# Advent of Code 2021 in Kotlin - Day 1

Publish date: Dec 2, 2021
Tags: kotlin aoc

Advent of Code seems to be very well put together, but I’ve never had a go before. I’ve also been meaning to learn a bit of Kotlin, so I figured I’ll put the two together. At least for one day, no promises on doing all 25.

## Part 1

The first problem is here. We’re given a list of depth measurements and need to work out how many measurements increase from the day before.

My instinct was to fold over the list keeping the previous value and count in the accumulator.

``````fun increases(depths: List<Int>): Int {
val tail = depths.drop(1)

return tail.fold(Pair(0, head)) { acc, i ->
if (acc.second < i) Pair(acc.first + 1, i)
else Pair(acc.first, i)
}.first
}
``````

The syntax for a tuple (`Pair`) is what I’d expect. It would of course be nice to have some syntax built in, and this isn’t too bad, but it does make reading a simple fold difficult. It was at this point that I realised there is no linked list in Kotlin’s stdlib, which adds to the clunkiness. Copying the list to get the `tail` is less than ideal too.

I figured a recursive function wouldn’t really clean this up much, but I had a go none the less.

``````fun increases(depths: List<Int>): Int {
tailrec fun loop (prev: Int, count: Int, list: List<Int>): Int {
return if (list.isEmpty()) count
else {
val newCount =
if (list.first() > prev) count + 1
else count
loop (list.first(), newCount, list.drop(1))
}
}

return loop (depths.first(), 0, depths.drop(1))
}
``````

It’s not too bad to read, and I really like that you can explicitly declare your intent of tail recursion. I need to read the docs on this to see if it’s just sending a hint, or if it will actually fail to build if it’s not able to tail call optimize.

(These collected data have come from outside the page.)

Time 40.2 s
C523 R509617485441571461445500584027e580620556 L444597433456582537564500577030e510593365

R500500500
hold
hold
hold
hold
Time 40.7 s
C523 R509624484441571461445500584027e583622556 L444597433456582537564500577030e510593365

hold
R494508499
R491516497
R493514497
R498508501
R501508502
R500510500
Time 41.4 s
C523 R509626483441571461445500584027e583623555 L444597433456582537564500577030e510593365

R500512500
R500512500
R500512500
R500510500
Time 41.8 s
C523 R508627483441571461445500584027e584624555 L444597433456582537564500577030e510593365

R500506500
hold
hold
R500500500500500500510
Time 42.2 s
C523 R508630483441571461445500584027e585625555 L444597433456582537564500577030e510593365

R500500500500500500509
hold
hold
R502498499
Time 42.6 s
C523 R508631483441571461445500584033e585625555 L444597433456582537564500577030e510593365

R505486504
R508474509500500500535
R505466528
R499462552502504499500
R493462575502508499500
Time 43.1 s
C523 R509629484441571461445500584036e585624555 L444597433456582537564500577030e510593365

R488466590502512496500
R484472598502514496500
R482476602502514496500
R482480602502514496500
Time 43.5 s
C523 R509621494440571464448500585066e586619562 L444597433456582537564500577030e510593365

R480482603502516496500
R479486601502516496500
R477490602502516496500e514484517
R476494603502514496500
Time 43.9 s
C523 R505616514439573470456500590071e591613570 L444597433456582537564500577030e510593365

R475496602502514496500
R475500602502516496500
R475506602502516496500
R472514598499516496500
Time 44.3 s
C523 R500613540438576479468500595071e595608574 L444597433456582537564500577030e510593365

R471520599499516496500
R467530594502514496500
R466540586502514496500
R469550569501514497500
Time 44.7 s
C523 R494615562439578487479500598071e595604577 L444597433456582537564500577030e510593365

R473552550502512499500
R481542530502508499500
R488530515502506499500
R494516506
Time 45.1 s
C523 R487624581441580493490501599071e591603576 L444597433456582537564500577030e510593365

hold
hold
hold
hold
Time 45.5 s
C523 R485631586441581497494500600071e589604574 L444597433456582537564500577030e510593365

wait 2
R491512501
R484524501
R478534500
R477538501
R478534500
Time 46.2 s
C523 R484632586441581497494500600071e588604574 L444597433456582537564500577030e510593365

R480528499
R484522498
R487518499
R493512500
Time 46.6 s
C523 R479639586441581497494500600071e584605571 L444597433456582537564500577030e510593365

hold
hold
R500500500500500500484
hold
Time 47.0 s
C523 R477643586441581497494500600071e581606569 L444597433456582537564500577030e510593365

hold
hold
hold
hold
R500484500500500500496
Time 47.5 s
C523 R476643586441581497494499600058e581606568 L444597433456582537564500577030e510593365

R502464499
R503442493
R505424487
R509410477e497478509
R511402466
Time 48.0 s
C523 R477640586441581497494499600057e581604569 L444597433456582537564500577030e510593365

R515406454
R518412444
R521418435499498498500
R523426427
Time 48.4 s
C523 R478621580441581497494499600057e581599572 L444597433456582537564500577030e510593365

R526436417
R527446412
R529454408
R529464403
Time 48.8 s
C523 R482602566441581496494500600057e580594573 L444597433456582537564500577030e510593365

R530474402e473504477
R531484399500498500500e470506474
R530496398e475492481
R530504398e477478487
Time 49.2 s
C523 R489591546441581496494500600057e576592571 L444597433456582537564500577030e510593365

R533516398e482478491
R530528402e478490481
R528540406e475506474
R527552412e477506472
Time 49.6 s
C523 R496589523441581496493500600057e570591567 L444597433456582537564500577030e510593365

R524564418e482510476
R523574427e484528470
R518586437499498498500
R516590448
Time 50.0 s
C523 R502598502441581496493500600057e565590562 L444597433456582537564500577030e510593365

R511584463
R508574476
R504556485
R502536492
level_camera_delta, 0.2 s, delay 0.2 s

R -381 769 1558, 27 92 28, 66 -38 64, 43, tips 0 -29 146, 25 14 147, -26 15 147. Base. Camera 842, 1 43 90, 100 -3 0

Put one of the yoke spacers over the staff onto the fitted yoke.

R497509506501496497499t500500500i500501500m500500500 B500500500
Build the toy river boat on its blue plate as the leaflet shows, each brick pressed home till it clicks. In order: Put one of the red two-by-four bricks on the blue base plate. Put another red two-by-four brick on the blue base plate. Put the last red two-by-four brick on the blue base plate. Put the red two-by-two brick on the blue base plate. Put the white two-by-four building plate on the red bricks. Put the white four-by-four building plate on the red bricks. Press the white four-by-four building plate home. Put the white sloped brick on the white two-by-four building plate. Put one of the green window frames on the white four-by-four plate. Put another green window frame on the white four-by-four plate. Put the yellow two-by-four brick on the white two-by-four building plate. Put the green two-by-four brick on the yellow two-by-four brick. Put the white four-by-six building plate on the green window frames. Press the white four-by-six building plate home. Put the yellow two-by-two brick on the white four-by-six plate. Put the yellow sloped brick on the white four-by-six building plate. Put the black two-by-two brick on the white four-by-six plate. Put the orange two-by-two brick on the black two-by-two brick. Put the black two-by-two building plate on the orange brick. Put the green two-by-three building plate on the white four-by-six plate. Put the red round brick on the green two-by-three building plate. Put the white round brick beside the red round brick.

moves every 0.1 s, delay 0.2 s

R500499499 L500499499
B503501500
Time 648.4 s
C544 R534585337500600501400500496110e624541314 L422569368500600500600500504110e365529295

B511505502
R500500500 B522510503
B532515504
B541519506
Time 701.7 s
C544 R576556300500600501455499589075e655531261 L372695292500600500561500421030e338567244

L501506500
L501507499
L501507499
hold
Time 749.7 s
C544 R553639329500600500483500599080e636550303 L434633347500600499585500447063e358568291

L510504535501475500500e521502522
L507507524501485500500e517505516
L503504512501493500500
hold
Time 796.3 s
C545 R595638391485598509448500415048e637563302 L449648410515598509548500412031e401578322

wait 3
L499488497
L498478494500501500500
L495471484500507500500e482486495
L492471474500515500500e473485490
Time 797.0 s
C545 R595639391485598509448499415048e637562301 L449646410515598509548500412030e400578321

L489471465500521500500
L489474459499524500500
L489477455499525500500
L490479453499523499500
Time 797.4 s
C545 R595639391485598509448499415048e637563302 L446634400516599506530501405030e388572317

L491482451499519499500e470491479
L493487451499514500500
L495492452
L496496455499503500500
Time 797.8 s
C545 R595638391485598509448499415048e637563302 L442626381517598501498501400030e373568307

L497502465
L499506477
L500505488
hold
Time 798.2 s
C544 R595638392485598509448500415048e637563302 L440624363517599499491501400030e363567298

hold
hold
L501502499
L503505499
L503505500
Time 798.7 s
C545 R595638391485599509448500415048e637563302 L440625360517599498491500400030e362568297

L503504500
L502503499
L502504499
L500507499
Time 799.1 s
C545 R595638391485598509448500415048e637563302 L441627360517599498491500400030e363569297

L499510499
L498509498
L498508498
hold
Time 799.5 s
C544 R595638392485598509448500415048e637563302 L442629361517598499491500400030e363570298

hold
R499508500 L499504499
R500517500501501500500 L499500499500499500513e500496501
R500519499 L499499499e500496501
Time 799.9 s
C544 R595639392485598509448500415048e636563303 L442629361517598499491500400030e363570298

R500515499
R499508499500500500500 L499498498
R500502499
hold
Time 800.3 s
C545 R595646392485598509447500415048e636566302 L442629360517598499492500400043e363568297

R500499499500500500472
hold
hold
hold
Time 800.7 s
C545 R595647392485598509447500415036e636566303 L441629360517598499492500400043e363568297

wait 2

So, as I expected, the simplest approach is going to be an imperative one:

``````fun increases(depths: List<Int>): Int {
var count = 0
for (i in 1 until depths.size) {
if (depths[i] > depths[i - 1]) count++
}
return count
}
``````

I don’t think there’s anything I can say here, so on to part 2!

## Part 2

We’re now told to do the same thing, but with the sum of a sliding window of three measurements. One thing I had liked when I first starting looking at Kotlin was that the stdlib has plenty of stuff in it. I searched the docs for “window” and sure enough, there’s a tidy little function called `windowed` that made it very simple to implement.

``````fun windows(depths: List<Int>): Int {
return depths
.windowed(3)
.map { it.sum() }
.let { increasesImp(it) }
}
``````

I was looking for a pipe of some sort so that I could compose the function calls and `let` appears to do the job quite nicely.

## Update

After reading the solution to this problem on the Kotlin blog, I missed a very obvious pattern - that we don’t have to compare the sums of two windows as the middle numbers will always be the same and cancel each other out - we only have to compare the lowest and highest numbers. The blog post uses `windowed()` to do this, but we can actually make a small modification to our imperative solution to cover both parts of the problem like so:

``````fun increases(depths: List<Int>, windowSize: Int): Int {
if (windowSize < 1) throw IllegalArgumentException("windowSize must be 1 or greater")

var count = 0
for (i in windowSize until depths.size) {
if (depths[i] > depths[i - windowSize]) count++
}
return count
}
``````

To solve the first part of the problem we set the window size to 1, and set it to 3 for the second part.